Published July 1, 2020
COLUMBUS, Ohio — A statue of Christopher Columbus that stood outside City Hall in Columbus for almost 65 years was removed without incident by a crane on Wednesday morning.
Supporters credited Columbus Mayor Andrew J. Ginther for the peaceful removal of the Columbus statue in the city that is also the state capital of Ohio. Working with the guidance of the Columbus Art Commission, McKay Lodge Art Conservation Laboratory and Smoot Construction, the statue was removed Wednesday morning.
“For many people in our community, the statue represents patriarchy, oppression and divisiveness,” Ginther said. “That does not represent our great city, and we will no longer live in the shadow of our ugly past.”
The statue was removed by crane, placed on a flatbed truck and transported to a secure city facility for safekeeping.
The people of Genoa, Italy, the birthplace of Christopher Columbus, gifted the 20-foot statue to the city in October 1955 during the annual Columbus Day holiday events.

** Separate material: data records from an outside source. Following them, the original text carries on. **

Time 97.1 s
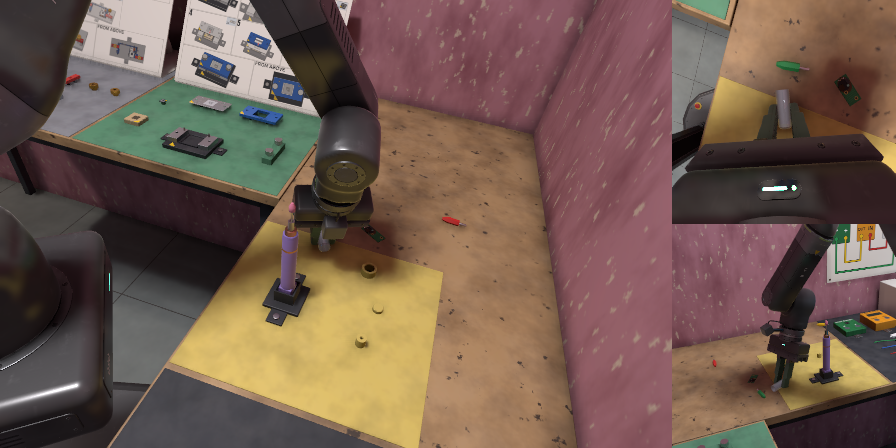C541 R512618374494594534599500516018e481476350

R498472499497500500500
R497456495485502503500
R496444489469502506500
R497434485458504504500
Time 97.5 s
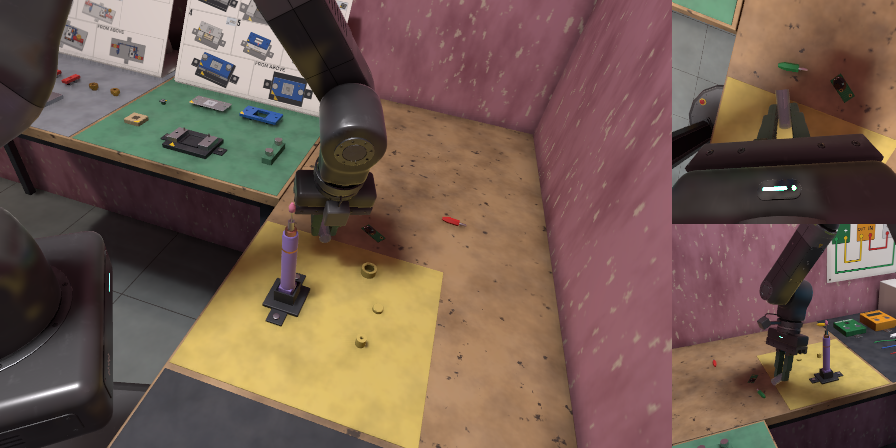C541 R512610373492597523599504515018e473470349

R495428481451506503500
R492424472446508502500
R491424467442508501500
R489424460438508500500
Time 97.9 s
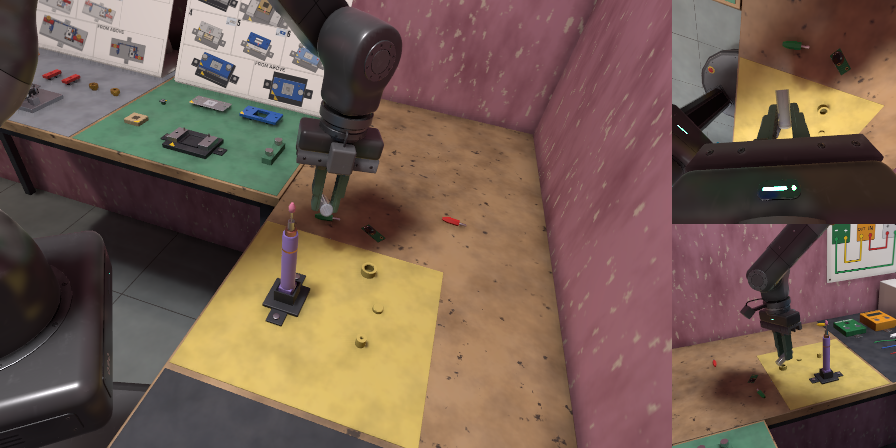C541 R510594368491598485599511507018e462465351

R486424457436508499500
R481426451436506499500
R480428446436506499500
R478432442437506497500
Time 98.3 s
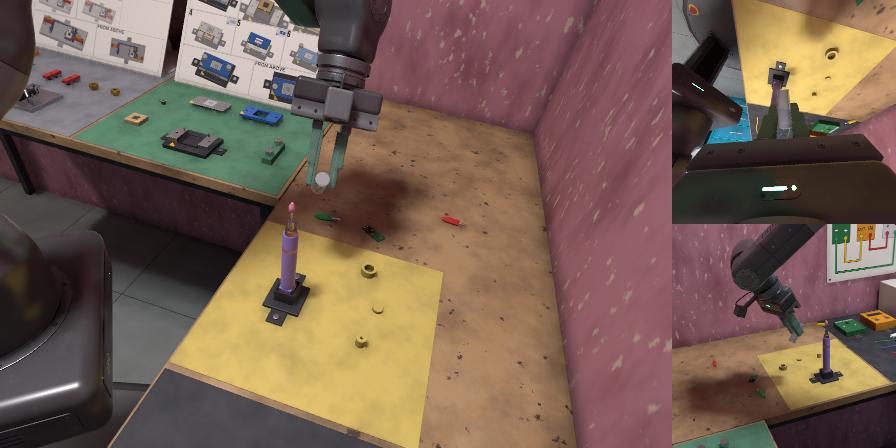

The move to remove the statue comes in wake of a movement across the United States to remove statues that are deemed offensive.
Last month, a statue of Christopher Columbus was toppled outside the Minnesota State Capitol in Saint Paul. In Virginia, a Columbus statue was taken down, set afire and thrown into a lake by protesters.
American Indians have worked for decades on changing the name of the Columbus Day national holiday to Indigenous Peoples’ Day and pushed for removal of Columbus statues because Columbus is not a hero in Indian Country. The notion Columbus “discovered” America is offensive to American Indians.
The Columbus Art Commission was established by Columbus City Code and is responsible for the approval of all art purchased, commissioned or accepted as a gift by the City, as well as all art proposed for placement anywhere within the public right-of-way or on property owned or leased by the city of Columbus.
Columbus city officials say a participatory process will help determine how to best replace the statue and evaluate the diversity and inclusiveness of all public art, including other monuments, statues and art installations, and the artists, identifying the seal and flag, and to make recommendations for change.